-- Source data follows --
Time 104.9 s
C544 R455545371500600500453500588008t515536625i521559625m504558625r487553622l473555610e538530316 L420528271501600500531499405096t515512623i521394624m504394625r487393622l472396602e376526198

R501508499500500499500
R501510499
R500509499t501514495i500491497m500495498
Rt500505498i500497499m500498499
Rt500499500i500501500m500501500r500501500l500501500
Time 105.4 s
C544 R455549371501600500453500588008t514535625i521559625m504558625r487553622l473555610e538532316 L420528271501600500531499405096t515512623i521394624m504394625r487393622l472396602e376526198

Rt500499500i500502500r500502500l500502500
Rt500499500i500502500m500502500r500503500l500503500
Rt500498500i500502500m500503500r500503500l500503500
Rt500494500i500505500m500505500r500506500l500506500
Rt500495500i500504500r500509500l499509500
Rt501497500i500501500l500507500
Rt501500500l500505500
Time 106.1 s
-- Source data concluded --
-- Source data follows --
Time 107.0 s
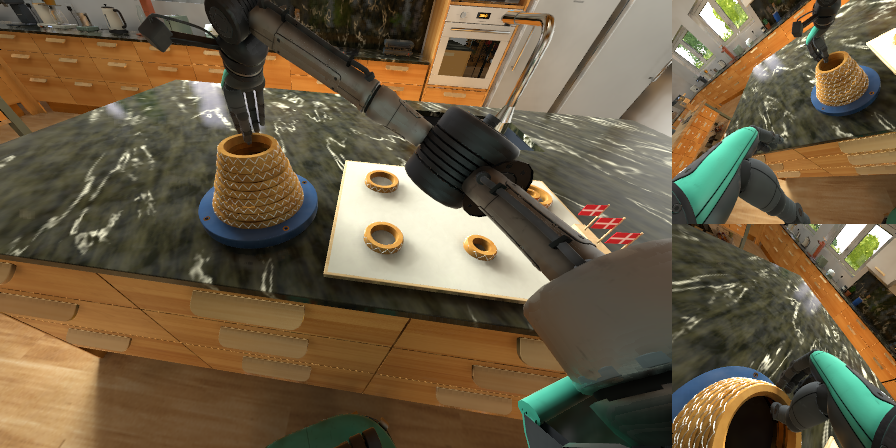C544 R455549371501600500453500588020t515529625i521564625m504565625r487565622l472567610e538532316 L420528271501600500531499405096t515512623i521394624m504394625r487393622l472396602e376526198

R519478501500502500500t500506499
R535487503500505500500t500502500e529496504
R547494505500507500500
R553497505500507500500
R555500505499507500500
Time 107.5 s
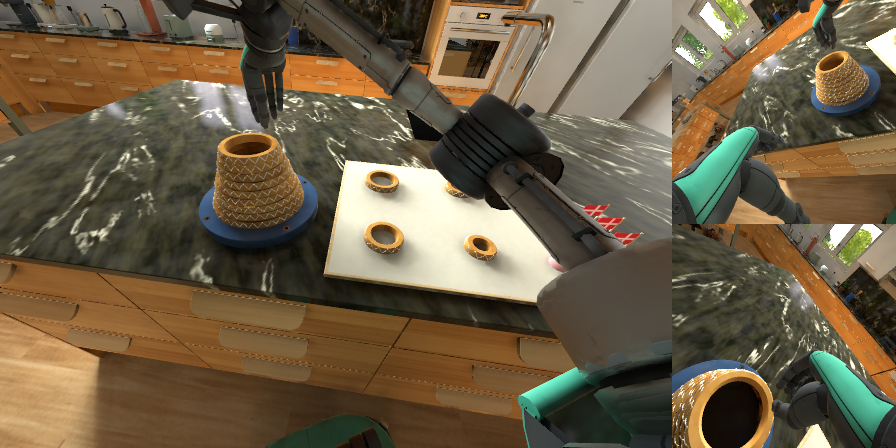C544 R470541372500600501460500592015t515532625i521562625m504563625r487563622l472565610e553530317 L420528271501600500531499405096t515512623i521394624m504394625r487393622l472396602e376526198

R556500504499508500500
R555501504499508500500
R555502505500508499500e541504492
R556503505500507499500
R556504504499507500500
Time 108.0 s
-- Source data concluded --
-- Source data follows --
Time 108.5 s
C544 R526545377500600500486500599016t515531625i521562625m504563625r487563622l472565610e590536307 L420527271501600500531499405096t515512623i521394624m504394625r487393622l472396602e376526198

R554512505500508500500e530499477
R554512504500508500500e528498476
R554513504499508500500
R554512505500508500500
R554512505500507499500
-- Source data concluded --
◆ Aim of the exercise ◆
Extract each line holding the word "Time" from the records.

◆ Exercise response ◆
Time 104.9 s
Time 105.4 s
Time 106.1 s
Time 107.0 s
Time 107.5 s
Time 108.0 s
Time 108.5 s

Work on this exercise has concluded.